As a recession deepens tax revenues fall sharply and GDP falls. The ratio of debt to GDP frequently increases due to austerity – the opposite of what the austerians promise. This is what Krugman explained in the third paragraph of the excerpt from his column quoted above. So, when Lagarde or Rehn claim that austerity puts “debt on a firmly downward path” ask why anyone would take comfort from that claim given that austerity also puts the GDP “on a firmly downward path.” The resultant debt-to-GDP ratio often rises due to austerity. (If the ECB fails to block the bond vigilantes the result can be a sovereign debt death spiral in which austerity not only increases the debt-to-GDP ratio but even the absolute amount of debt and the interest expense of that debt.)

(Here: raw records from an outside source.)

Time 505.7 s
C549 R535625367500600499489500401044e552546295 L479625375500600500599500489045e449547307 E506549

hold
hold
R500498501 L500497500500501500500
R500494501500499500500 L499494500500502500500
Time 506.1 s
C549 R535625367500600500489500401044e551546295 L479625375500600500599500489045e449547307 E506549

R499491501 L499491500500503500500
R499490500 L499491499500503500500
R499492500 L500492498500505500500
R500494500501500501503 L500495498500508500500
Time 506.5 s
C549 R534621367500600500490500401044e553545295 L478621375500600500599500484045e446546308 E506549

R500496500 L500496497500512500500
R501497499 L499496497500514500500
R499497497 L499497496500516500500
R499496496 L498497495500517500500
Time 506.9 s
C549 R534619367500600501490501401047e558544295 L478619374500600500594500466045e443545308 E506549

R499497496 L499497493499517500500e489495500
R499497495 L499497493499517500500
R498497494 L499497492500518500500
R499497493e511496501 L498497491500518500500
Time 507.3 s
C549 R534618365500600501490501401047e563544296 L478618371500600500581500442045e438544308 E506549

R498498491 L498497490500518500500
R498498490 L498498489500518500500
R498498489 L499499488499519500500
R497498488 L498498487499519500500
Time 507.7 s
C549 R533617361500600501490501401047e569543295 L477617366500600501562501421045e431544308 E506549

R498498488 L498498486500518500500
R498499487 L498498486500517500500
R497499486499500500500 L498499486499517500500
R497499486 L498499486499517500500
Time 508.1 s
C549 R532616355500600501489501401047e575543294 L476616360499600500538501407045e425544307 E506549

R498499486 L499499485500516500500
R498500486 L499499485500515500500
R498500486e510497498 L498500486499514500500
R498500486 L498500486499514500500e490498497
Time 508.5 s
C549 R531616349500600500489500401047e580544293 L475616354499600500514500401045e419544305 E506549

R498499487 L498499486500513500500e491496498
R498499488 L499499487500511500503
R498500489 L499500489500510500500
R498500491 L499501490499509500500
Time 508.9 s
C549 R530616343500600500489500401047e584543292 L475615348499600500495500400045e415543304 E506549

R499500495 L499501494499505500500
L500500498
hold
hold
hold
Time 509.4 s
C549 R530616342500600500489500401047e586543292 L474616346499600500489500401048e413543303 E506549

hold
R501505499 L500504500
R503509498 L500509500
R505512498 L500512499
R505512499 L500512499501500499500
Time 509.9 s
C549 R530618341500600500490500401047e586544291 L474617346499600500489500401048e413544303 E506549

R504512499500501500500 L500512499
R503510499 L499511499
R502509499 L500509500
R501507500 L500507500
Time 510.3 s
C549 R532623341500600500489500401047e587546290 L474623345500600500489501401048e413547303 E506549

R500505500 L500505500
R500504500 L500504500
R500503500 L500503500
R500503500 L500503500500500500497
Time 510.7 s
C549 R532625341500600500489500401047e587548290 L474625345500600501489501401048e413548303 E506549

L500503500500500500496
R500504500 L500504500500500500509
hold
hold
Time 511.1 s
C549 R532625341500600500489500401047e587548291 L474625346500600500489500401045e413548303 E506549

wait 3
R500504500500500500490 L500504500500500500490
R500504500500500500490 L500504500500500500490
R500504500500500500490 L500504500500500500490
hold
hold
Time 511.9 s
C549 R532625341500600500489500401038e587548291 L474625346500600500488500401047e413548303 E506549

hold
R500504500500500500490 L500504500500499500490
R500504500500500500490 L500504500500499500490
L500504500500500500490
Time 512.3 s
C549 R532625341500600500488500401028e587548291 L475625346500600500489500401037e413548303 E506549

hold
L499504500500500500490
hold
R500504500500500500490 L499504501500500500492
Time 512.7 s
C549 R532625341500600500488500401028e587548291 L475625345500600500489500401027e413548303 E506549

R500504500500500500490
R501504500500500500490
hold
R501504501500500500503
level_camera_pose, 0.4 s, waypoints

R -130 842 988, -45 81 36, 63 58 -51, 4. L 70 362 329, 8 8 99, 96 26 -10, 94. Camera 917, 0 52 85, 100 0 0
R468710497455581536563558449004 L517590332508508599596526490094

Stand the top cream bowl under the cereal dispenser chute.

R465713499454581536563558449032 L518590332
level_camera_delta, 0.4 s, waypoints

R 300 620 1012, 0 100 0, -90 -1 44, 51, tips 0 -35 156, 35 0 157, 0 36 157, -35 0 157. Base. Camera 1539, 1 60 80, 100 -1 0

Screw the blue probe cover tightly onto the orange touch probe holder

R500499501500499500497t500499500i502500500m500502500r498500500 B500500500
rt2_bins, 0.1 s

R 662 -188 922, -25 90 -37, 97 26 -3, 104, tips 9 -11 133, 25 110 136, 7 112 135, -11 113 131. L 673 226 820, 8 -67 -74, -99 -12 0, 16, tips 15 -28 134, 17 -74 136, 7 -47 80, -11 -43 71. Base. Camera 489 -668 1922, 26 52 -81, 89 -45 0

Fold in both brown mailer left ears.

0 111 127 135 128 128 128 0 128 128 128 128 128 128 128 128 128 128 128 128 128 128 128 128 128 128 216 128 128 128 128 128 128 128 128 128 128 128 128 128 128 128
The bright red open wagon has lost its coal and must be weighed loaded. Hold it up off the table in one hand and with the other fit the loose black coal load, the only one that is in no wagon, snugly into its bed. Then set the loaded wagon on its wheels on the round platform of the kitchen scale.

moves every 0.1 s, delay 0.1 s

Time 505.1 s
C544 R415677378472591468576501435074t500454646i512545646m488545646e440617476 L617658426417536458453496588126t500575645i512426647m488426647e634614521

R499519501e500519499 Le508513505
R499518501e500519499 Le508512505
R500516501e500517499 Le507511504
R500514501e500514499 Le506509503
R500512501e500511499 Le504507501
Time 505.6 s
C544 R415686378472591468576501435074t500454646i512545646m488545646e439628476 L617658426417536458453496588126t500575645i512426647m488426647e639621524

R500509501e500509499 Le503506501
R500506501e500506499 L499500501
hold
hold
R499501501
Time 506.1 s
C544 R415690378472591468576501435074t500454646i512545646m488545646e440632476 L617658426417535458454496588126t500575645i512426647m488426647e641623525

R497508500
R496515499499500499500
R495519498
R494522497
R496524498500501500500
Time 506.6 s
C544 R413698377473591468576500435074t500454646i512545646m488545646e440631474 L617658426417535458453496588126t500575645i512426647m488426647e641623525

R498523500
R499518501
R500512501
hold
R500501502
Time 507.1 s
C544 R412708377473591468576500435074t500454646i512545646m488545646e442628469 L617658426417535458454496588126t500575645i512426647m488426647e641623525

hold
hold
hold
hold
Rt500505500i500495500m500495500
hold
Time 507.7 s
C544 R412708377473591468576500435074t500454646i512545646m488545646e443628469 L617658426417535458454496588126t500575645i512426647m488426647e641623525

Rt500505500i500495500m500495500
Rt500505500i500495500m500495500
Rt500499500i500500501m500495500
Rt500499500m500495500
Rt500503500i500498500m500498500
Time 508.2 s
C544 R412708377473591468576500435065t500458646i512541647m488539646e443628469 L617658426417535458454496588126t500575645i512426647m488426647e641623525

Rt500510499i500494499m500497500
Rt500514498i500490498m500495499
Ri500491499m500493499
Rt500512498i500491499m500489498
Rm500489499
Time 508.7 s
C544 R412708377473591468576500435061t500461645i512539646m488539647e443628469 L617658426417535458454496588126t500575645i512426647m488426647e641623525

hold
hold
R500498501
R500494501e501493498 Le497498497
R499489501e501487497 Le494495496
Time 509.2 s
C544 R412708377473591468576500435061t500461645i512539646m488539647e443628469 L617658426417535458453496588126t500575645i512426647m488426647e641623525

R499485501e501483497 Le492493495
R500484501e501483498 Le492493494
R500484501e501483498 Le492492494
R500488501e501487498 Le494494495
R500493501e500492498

Reporters who uncritically accept the austerians’ medicine metaphor have aided and abetted Prime Minister Merkel, Rehn, Mario Draghi (and his predecessor), Prime Minister Cameron, and Lagarde’s creation of the gratuitous über-Depression. The cost of these self-destructive policies, embraced in President Obama’s proposed budget, is measured in the trillions of dollars of lost GDP and many millions of jobs. We cannot afford to continue this insanity. Reporters need to become part of the solution. All they need to do so is to adopt the finest standards of professionalism and begin to ask tough questions and kick the analytical tires. Reporters (appropriately) kick the tires when they talk to us (UMKC economics), and we have a superb track record of predictive accuracy and analytical rigor. The austerians cannot survive having their claims subjected to normal scientific and logic tests.
Has the NYT ever had Krugman spend two hours educating its financial reporters about austerity and the euro’s design defects? That would be one of the best investments it could ever make in raising the quality of its reportage on these issues.